Further, as the outermost coating layer, a plastic powder such as polyvinyl chloride can be coated by the method described above to obtain an insulating or corrosion-resistant composite wire. As described above, the present invention eliminates the drawbacks of the conventional methods and makes it possible to continuously produce a composite metal wire without defects and having a coating layer with good adhesive properties, and also has the following effects. . (1) According to the present invention, the coated metal powder lightly adheres to the steel wire by an oxidation-reduction reaction on the surface of the core wire, and the amount of the coated metal powder drawn into the die is increased (increasing the coating thickness). Adhesive coating can be easily applied using pressure applied by dies, rolls, etc. Therefore, a composite wire can be obtained using an ordinary die without using a drawing method using a fluid-lubricated die. (2) When a normal die is used, the drawing force is small, so it is possible to coat soft steel wire with aluminum, and the range of production can be expanded. (3) The configuration of the device can be simplified.

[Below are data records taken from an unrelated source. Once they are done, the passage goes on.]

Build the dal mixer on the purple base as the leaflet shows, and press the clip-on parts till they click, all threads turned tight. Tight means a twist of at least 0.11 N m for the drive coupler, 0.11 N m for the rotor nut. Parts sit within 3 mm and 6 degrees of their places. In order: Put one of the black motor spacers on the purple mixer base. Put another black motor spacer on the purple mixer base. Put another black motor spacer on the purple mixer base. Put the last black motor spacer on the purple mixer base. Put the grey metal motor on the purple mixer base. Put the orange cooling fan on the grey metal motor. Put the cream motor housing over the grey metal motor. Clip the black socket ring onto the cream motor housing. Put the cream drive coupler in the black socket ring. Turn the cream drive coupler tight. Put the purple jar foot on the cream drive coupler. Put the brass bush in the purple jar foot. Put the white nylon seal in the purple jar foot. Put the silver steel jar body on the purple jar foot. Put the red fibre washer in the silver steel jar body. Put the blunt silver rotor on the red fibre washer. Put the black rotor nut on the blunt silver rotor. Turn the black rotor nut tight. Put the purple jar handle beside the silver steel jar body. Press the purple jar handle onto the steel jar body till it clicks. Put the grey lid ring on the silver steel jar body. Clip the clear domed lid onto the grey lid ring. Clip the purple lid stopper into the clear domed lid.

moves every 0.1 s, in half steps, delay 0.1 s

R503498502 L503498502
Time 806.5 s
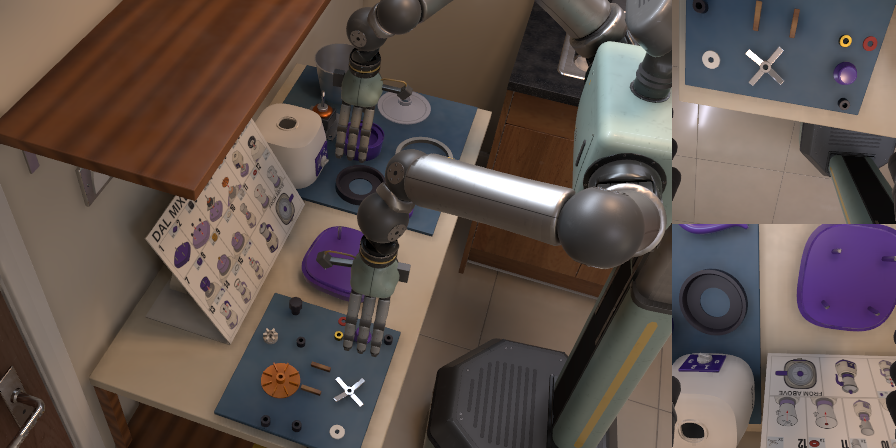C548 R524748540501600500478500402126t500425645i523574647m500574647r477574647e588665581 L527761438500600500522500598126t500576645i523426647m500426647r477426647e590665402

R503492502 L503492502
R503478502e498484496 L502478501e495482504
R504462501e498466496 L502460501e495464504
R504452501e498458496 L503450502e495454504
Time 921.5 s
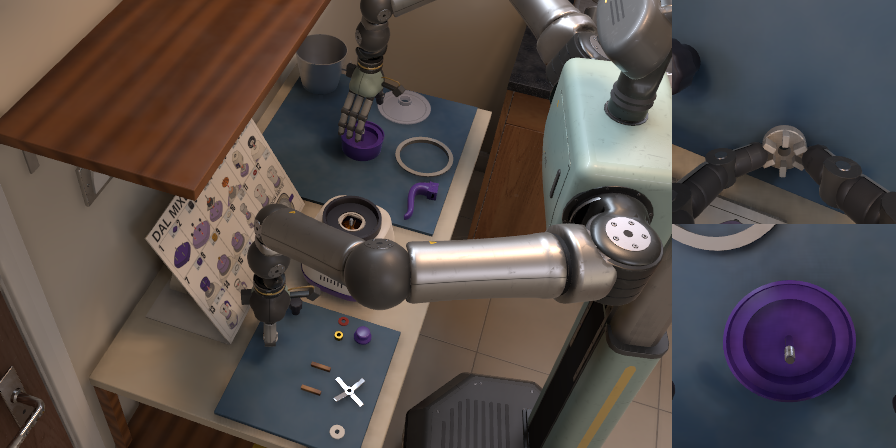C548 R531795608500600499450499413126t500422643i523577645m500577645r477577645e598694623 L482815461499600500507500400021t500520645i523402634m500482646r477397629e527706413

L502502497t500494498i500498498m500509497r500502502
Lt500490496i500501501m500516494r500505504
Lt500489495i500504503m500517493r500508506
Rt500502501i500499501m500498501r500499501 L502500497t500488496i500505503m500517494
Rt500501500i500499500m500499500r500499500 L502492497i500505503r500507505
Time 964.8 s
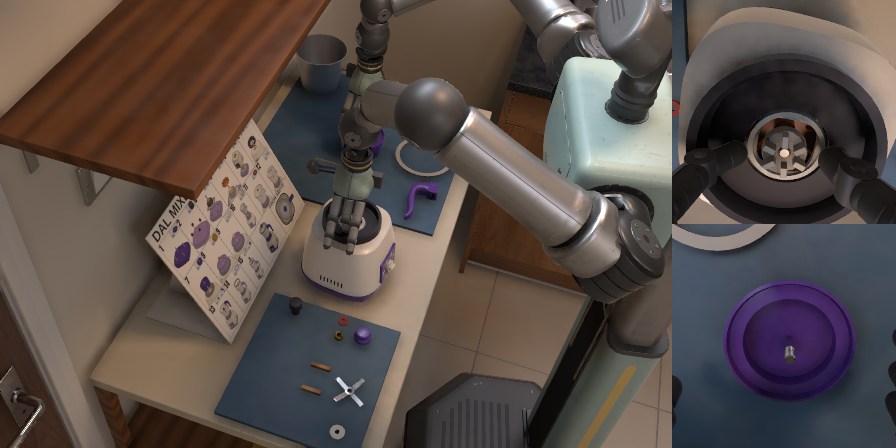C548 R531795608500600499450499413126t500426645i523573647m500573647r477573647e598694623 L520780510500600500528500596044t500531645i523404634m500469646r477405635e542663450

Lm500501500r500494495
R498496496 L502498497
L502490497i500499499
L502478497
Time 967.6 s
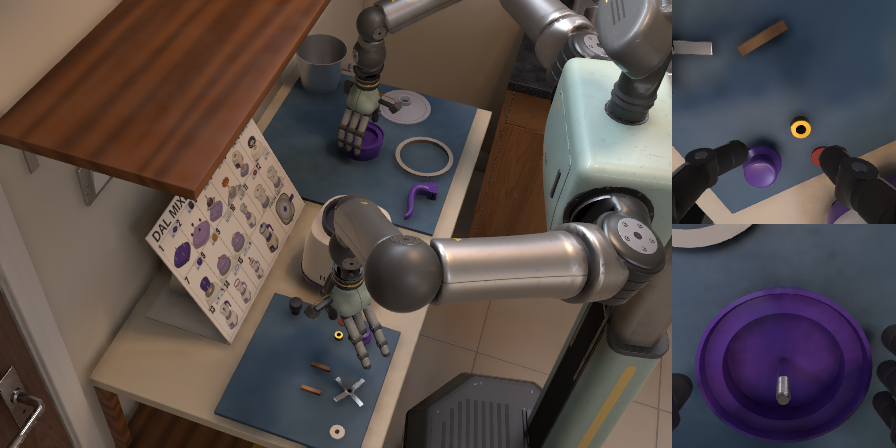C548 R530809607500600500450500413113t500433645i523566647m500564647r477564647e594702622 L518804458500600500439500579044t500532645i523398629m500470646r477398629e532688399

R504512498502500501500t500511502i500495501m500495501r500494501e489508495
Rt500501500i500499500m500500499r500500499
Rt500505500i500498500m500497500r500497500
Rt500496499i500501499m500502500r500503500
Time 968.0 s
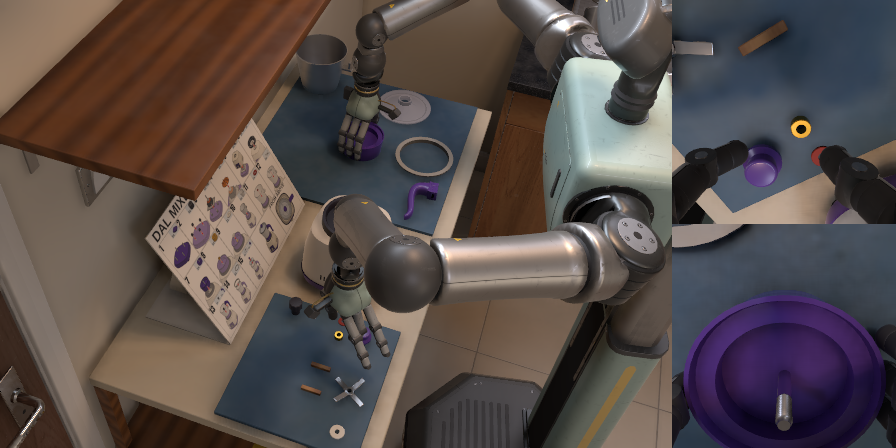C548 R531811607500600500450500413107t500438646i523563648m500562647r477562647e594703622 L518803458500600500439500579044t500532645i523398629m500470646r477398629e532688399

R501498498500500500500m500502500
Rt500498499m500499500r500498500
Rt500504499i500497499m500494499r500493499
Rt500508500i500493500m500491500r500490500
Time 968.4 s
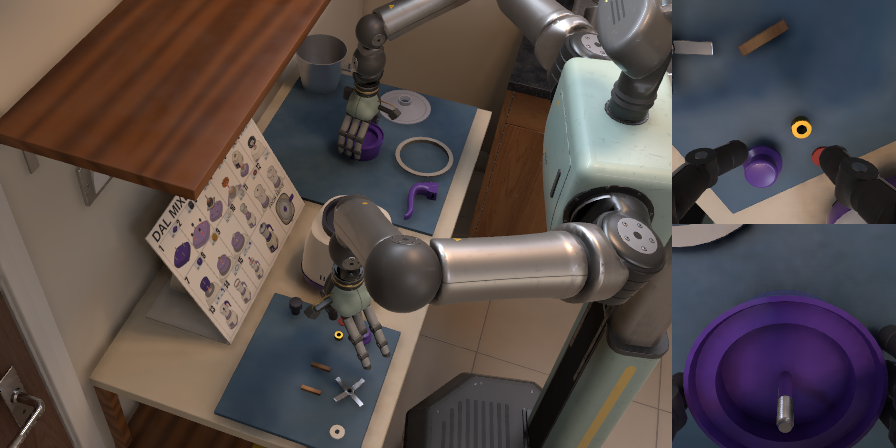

[Brief explanation of the drawing]

FIG. 1 is an explanatory diagram showing one embodiment of the present invention, and FIG. 2 is an explanatory diagram showing another embodiment. 1... Core wire, 2... Aluminum powder, 3...
Dice, 4...Heating furnace, 5...Aluminum powder tank, 6...Aluminum steel wire.

Claims (1)

[Claims] 1. A step of heating a core wire whose surface has been cleaned in an oxidizing atmosphere to form a uniform oxide film on its surface,
A step of introducing the core wire into powder of a coating metal that is more easily oxidized than the core wire metal and causing a reaction to reduce oxides on the surface of the core wire with the coating metal powder to facilitate adhesion of the powder to the surface of the core wire; Manufacture of a composite metal wire characterized by a process of drawing the powder into the inlet of a processing tool by frictional adhesive force with the coated metal powder and simultaneously processing it in a cold or heated state to coat and composite the powder on the surface of the core wire. Method.